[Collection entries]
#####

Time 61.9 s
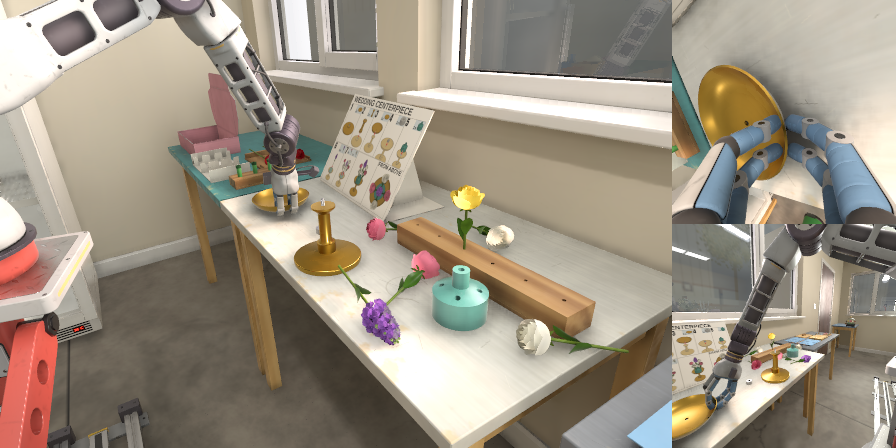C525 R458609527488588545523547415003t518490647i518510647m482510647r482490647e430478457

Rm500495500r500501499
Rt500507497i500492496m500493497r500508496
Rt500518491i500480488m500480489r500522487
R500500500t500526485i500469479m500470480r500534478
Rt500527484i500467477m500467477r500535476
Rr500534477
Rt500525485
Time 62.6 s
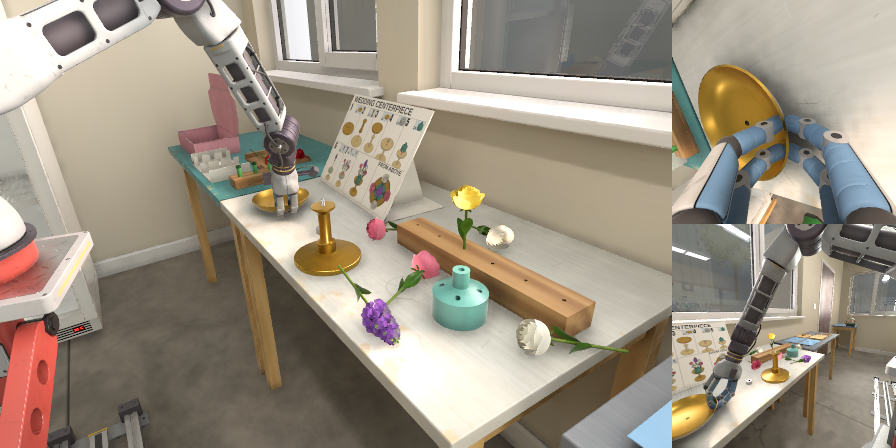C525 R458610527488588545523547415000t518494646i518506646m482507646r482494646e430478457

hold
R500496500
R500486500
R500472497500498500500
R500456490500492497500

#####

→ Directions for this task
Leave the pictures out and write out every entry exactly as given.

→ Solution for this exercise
Time 61.9 s
C525 R458609527488588545523547415003t518490647i518510647m482510647r482490647e430478457

Rm500495500r500501499
Rt500507497i500492496m500493497r500508496
Rt500518491i500480488m500480489r500522487
R500500500t500526485i500469479m500470480r500534478
Rt500527484i500467477m500467477r500535476
Rr500534477
Rt500525485
Time 62.6 s
C525 R458610527488588545523547415000t518494646i518506646m482507646r482494646e430478457

hold
R500496500
R500486500
R500472497500498500500
R500456490500492497500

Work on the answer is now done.